Я нависаю над ним и сам уже верю в то, что говорю:
— Я вам сейчас сотню законов, директивные письма веером разложу, как пасьянс, и покажу, и докажу, не в этом дело…
— А в чем?
— Дело в принципе. Сначала принцип установим, а потом закон-директиву подыщем.
— А принцип простой: есть анонимка — надо разбирать. Нашли нарушения — будем наказывать.
— Это очень просто, — возражаю я, — а простота, знаете, хуже воровства…
Красавчик молчит, а мне нужно через пиджак ему сердце проколоть, чтобы очнулся он как-то, хоть на мгновение. Я говорю:
— Мертвых нельзя оскорблять. Это — не сторонние трупы, это — останки людей, их нужно в порядок привести — обмыть, одеть и поклониться им, иначе мы с тобой одичаем, озвереем, понимаешь? Мама у тебя есть?
Он вздрогнул, а я смотрю ему в глаза, в нутро самое, держу его. Он говорит:
— Я никого не оскорбляю, я по закону…
Но вижу — смущен немного.
—А ты у мамы спроси, — я говорю, — расскажи ей про этих мертвых, и спроси у нее: мама, я правильно делаю?
Все же он — кавказский человек, у них осталось кое-что, и мама у них не проходная пешка пока. Но грешное с праведным он не желает мешать, не с руки ему, он так и сказал:
— Не смешивайте, это разные вещи…
— А мы с тобой не инструкцию обсуждаем, мы принцип сейчас определим.
— А эти все принципы мне зачем? У меня как раз инструкция.
— Так ты что, беспринципный человек? Еще похваляешься?
Он снова замолчал — молодой совсем Красавчик, необъезженный. Я его дальше работаю, я говорю:
— Ты ведь не санитарочка из морга, институт, небось, заканчивал, философию учил, диалектику… Все связано-завязано, и принципы, конечно, это главное — основание и начало. А без них ты — робот бессмысленный. Чудовище механическое. Куда тебя занесло? Подумай, мертвых ты уже осквернил, ты их покой оскорбил.

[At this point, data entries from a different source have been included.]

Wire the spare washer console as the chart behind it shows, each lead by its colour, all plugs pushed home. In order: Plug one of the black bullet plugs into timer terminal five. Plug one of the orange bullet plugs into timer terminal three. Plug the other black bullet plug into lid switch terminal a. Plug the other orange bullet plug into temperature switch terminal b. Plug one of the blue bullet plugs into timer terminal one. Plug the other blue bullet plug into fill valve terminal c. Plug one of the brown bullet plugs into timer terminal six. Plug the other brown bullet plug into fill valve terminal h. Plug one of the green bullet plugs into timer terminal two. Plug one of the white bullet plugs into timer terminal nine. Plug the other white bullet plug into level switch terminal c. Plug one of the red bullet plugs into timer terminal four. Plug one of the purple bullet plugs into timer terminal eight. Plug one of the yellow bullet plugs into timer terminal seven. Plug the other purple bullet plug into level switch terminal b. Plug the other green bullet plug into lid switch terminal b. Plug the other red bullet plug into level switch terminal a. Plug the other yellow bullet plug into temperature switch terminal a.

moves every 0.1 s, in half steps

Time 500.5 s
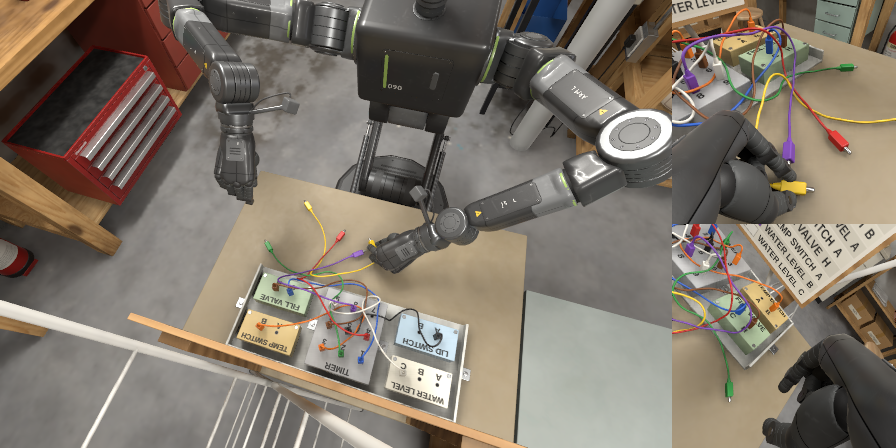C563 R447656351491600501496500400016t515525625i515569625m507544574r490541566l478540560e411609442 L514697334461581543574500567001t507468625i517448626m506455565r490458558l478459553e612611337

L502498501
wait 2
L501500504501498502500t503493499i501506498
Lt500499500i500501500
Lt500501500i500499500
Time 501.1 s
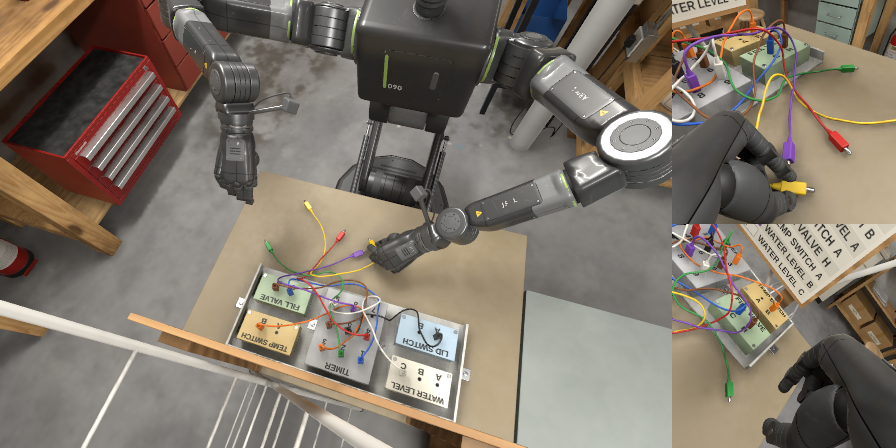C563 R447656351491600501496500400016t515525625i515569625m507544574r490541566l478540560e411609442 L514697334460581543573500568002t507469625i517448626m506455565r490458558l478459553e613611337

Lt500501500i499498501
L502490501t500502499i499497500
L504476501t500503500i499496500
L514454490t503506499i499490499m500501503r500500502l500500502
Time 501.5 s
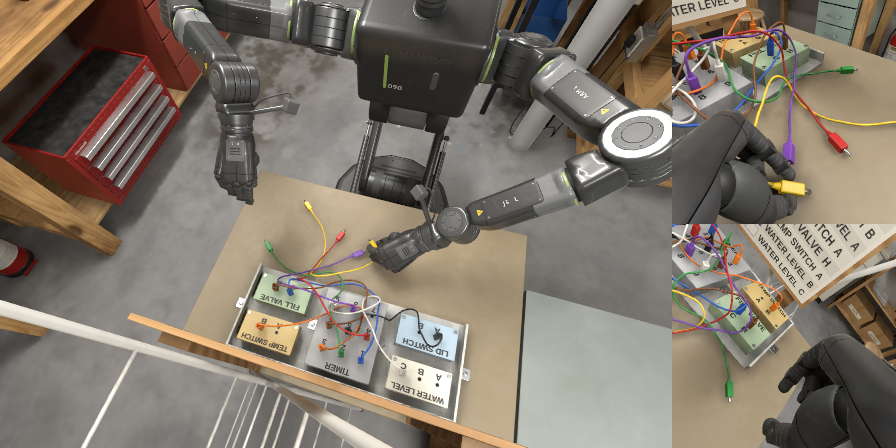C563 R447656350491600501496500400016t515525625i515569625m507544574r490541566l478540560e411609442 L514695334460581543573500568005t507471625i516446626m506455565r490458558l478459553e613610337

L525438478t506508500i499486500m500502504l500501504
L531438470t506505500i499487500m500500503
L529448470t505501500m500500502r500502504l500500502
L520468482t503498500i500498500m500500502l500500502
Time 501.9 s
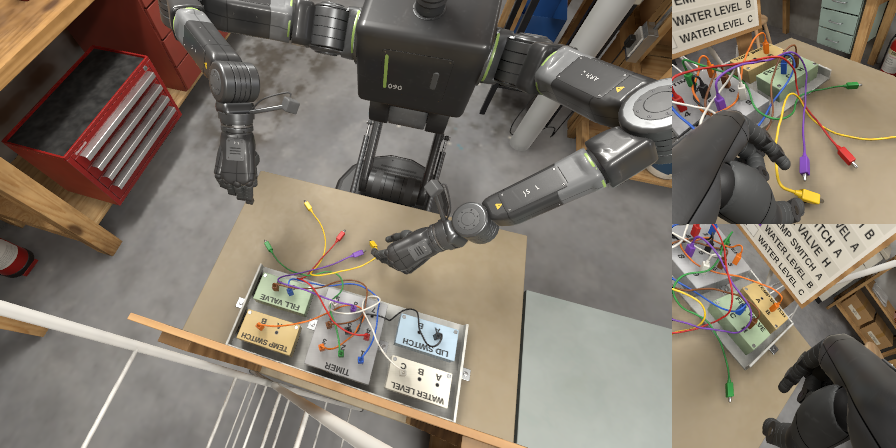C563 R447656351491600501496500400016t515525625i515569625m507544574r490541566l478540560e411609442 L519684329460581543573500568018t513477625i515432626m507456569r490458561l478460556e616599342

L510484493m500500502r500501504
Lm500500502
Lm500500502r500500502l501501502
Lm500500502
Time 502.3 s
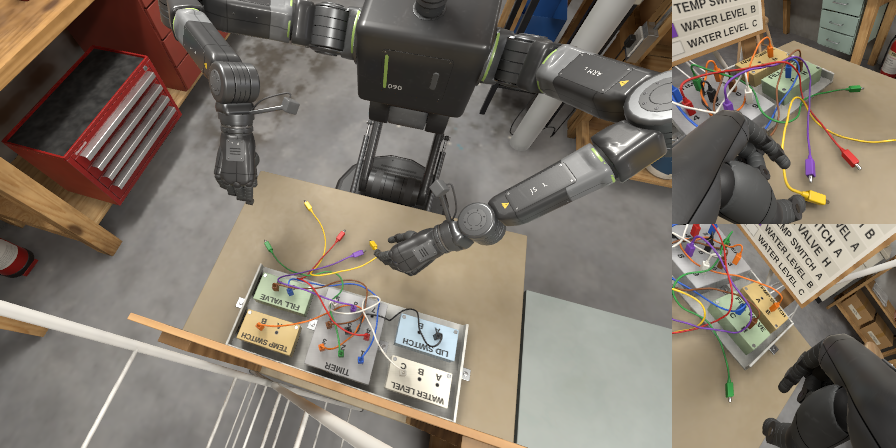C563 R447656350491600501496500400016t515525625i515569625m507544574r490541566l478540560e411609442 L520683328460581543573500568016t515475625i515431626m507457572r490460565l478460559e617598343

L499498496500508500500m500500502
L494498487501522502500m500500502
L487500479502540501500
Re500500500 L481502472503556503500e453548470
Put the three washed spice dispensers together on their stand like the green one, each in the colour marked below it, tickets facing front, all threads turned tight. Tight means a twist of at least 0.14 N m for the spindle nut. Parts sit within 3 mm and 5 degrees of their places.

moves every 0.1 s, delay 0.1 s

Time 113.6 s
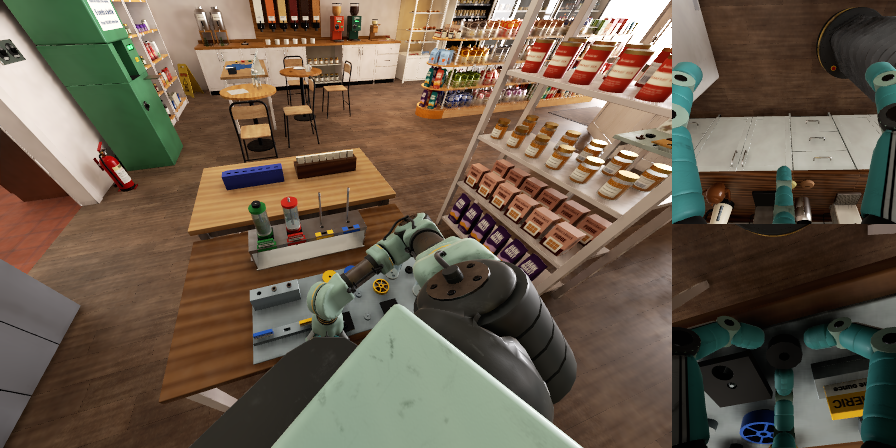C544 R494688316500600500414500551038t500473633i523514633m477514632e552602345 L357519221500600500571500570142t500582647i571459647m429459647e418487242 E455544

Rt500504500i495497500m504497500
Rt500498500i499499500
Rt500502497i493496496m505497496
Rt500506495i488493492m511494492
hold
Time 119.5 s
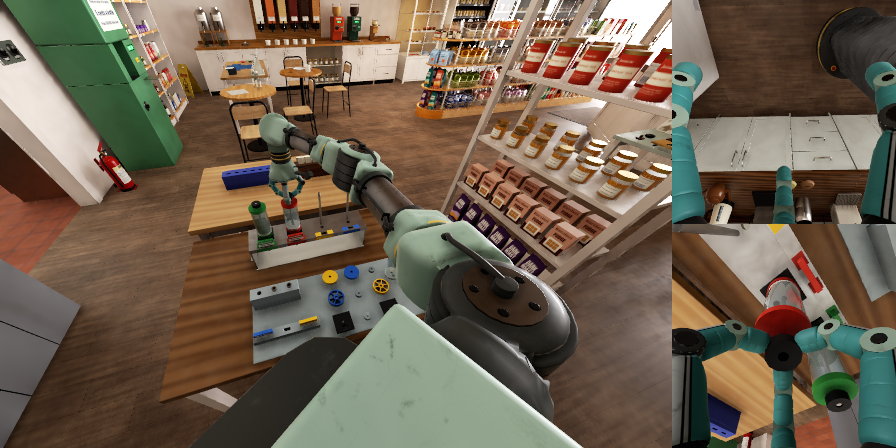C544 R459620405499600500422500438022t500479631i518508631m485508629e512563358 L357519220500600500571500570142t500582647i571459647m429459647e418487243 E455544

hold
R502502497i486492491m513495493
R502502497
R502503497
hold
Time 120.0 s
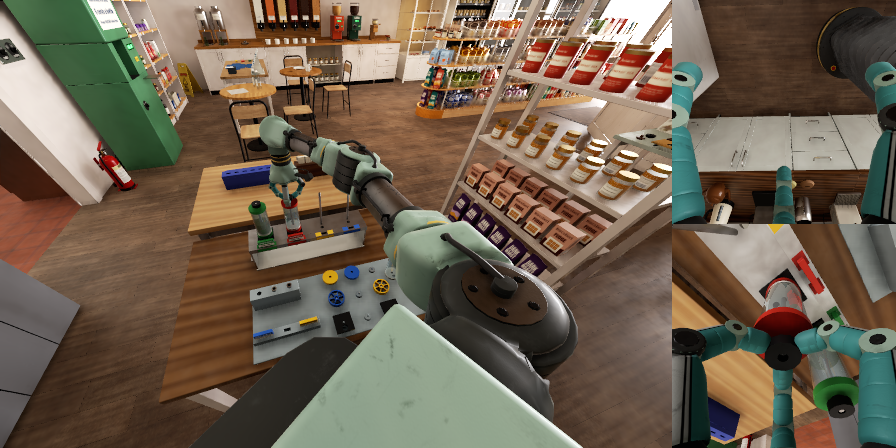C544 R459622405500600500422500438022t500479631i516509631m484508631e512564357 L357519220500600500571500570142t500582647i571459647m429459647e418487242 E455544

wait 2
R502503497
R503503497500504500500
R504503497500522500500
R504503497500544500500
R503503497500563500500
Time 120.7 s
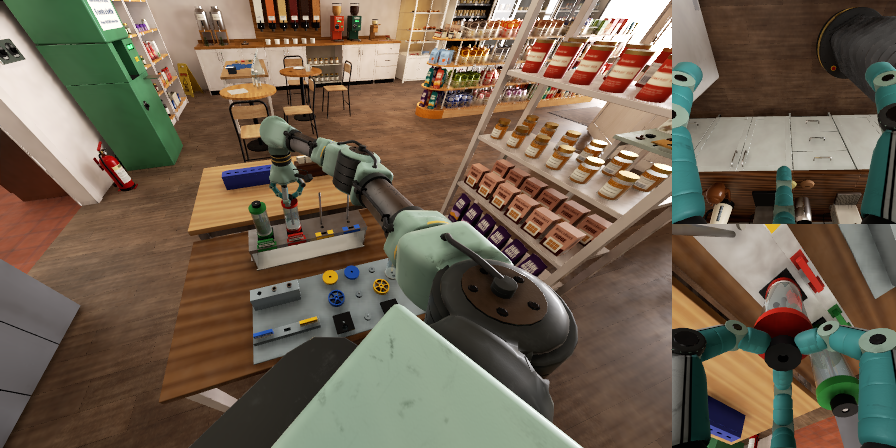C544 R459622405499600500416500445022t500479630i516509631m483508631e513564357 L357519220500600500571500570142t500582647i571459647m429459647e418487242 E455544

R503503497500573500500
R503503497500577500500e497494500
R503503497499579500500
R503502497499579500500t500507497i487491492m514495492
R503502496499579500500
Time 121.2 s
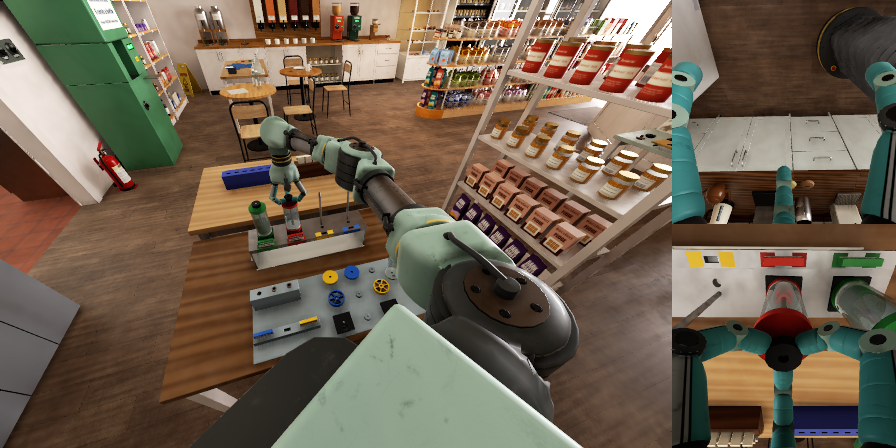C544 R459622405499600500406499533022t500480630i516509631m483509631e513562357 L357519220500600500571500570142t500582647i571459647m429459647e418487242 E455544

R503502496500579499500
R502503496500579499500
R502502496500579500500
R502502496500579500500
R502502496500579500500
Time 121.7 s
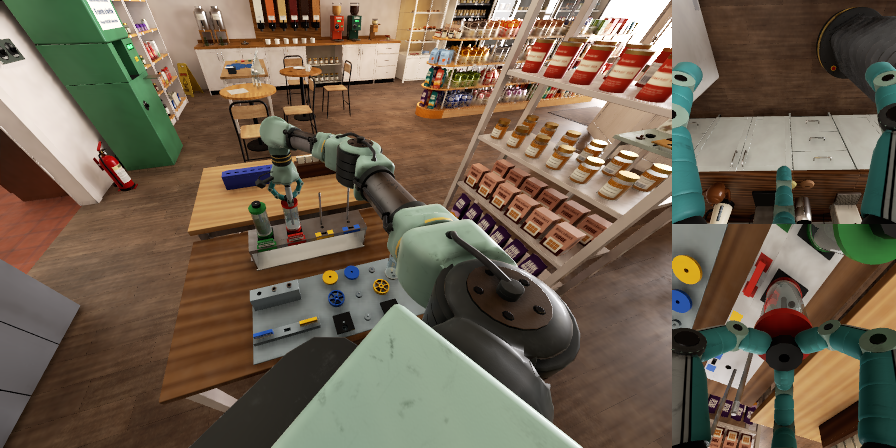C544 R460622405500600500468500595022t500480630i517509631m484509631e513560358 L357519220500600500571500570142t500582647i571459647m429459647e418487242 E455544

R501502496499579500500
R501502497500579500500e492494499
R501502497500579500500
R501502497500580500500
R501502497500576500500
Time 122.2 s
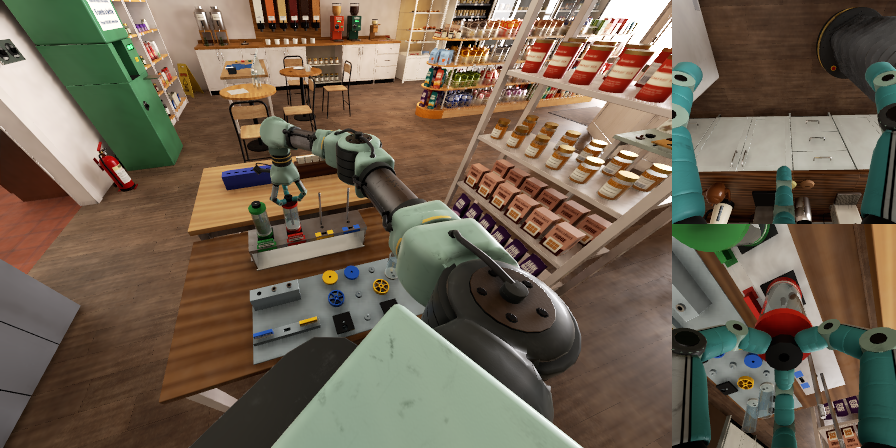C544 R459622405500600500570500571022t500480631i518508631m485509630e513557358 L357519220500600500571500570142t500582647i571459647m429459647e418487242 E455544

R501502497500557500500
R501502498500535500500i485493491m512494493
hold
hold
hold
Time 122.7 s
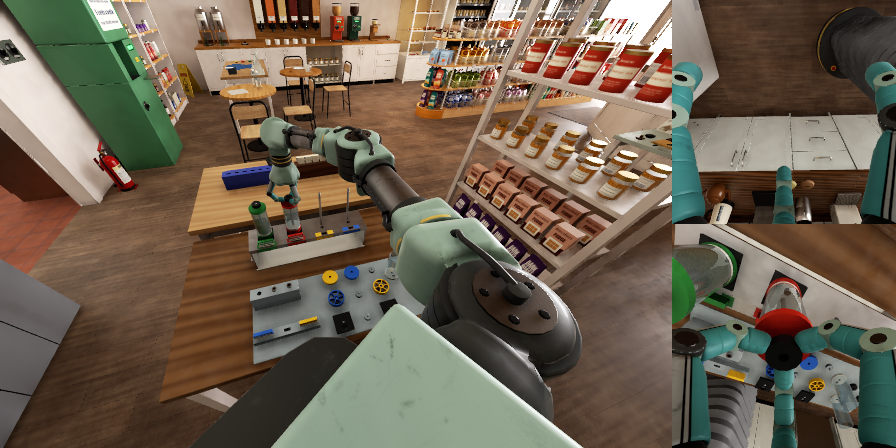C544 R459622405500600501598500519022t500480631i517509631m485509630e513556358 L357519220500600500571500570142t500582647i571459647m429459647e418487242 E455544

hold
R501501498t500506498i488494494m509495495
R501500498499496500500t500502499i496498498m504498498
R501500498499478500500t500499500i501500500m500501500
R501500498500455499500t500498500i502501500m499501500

(В глаза, в глаза мне смотри, почувствуй, ощути… И гвоздиками — в зрачки ему и за мякоть. Оно вместе идет, волнами, с яростью и тоской. Одни слова не подействуют — уйдет он от слов одних, отмахнется с усмешечкой даже, но от волны не уйдет. А в моем наборе хамелеона и душу живую неповрежденную иной раз выпустить можно, конечно, ежели в масть.)
Красавчик опять молчит, а мне нужно без остановки — дальше, пока волна идет — хлестать его, захлестнуть, опрокинуть, а там видно будет. И я в марше разворачиваюсь на Юрия Сергеевича и благоговейно о нем. А он этого не любит, но что делать, игру принимает, и позу, естественно, и жест: немного величия и державы подзапустить, маленько бронзы добавить, а усталость — своя собственная, родная — вот и образ готов.
— Посмотри на директора, — говорю я, — это же хирург великий, замечательный, он мою дочку оперировал, а я знаю, кому ребенка доверить. Ему в живот еще залезать, а ты ему душу рвешь. А рука если дрогнет? (И глазами веду, и Красавчик за мной глаза ведет на пальцы его быстрые, цирковые, очень выразительные и автономные совершенно. Они как-то отдельно своей жизнью живут, словно коты на улице.)
Мой Красавчик туда уставился невольно, а я дальше ему в унисон:
— Эти руки надо беречь, они людей спасают, цены им нет.